Each Russian air raid is arguably much more destructive than an equivalent coalition attack. The Kremlin claimed that each of its strikes destroys three or four targets, on average. By contrast, the American coalition said it hits, on average, two targets every time it launches a jet.

There are simple explanations for Russia’s busier strike schedule and for the alleged greater destructiveness of Moscow’s warplanes. The Kremlin’s airmen possess a classic military advantage called “interior lines.” That is to say, they are based inside a perimeter of allied troops, attacking outward at surrounding enemies.

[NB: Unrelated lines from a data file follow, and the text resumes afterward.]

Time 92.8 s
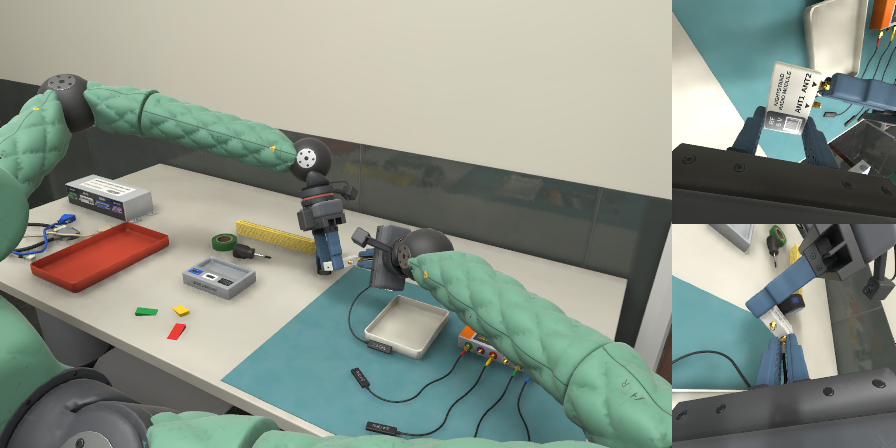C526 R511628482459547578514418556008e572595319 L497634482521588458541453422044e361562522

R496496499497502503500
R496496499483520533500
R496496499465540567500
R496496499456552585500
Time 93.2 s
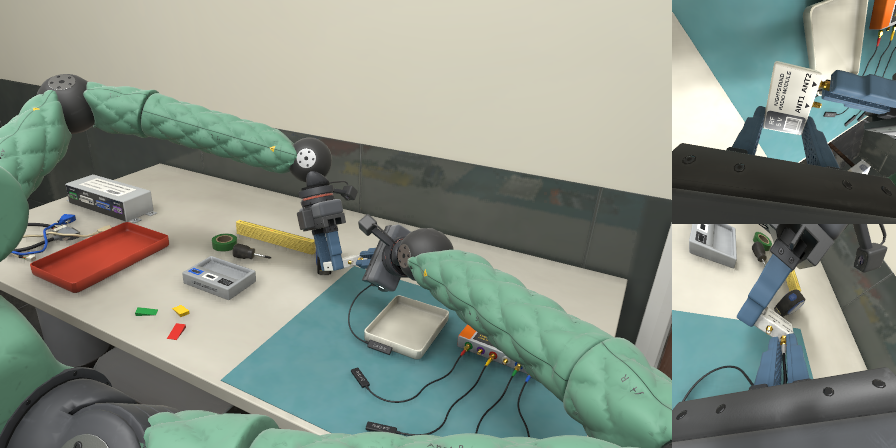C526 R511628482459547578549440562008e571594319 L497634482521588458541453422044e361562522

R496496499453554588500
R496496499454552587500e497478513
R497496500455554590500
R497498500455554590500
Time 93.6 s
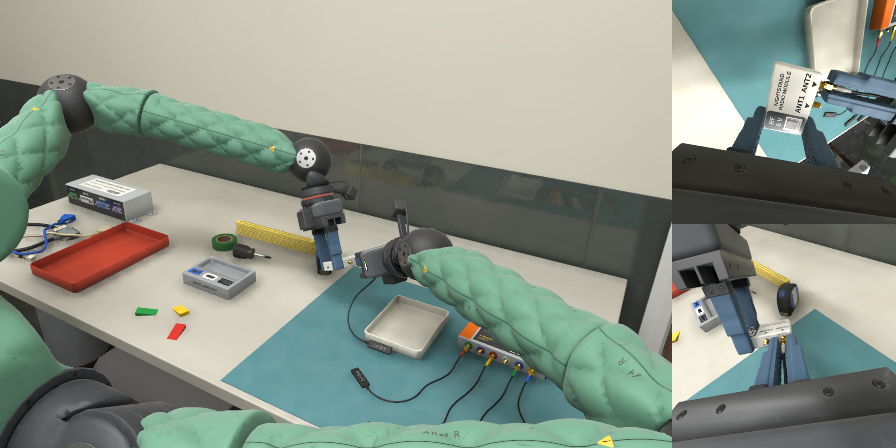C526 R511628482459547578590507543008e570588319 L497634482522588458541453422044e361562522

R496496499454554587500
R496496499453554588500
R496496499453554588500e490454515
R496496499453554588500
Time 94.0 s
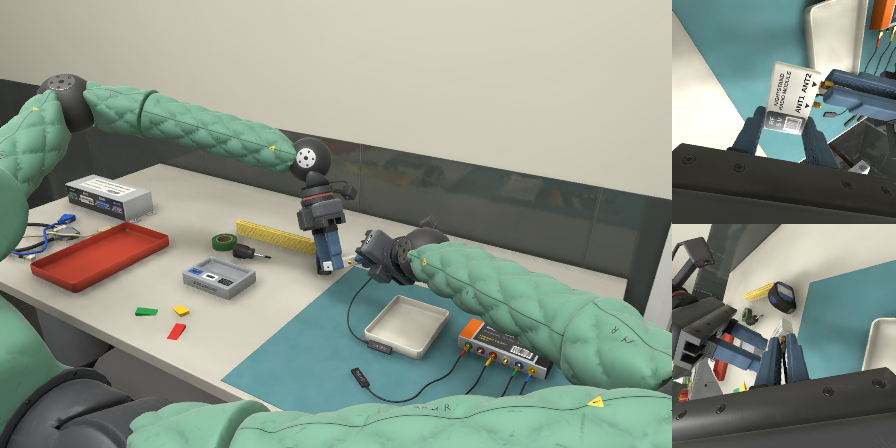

Typically, Russian planes only need to travel a short distance before bombing their targets—shorter, by far, than the average distance an American or allied plane must travel. The northern city of Aleppo, arguably the center of gravity of rebel forces in Syria, lies just 100 miles—a 15-minute jet flight—from Latakia, where Russia’s air wing is based. And rebels holding onto neighborhoods on the outskirts of Damascus are even closer. Russian planes can reach them in a few minutes.

By contrast, many coalition warplanes launch from Al Udeid air base in Qatar, a thousand miles from north-central Syria. Others are based in Kuwait, 800 miles from the fighting. In the fall of 2015, Washington negotiated access to Turkey’s Incirlik air base, allowing the U.S. Air Force to stage at least one fighter squadron just 100 miles from the Syrian war zone. But many coalition warplanes still travel hundreds of miles to reach their targets, limiting how many sorties they can fly in a given period of time.

And that means Moscow can launch more frequent attacks, even though its air wing of around 40 planes is smaller than the U.S.-led force, which usually includes more than 100 jet fighters and bombers scattered across several air bases.

The reason for the greater destructiveness of Russian attacks is more chilling. Where coalition warplanes almost exclusively launch laser- or GPS-guided “precision” munitions, Russian planes have been carpeting Syria with unguided cluster bombs, each scattering lethal explosives over an area the size of a football field or larger, indiscriminately wiping out militants, rebels and civilians alike in a single pass.

A sustained Feb. 15 cluster-bomb attack on Aleppo destroyed an entire neighborhood, reportedly damaging five hospitals and two schools and killing no fewer than 50 people. The U.N. condemned the bombardment “blatant violations of international law.”

But Russia’s violations are paying off—for Assad. Relentlessly bombing combatants and civilians alike, Russian warplanes are helping his regime turn the tide of battle in its favor, likely prolonging the nearly five-year-old war in Syria.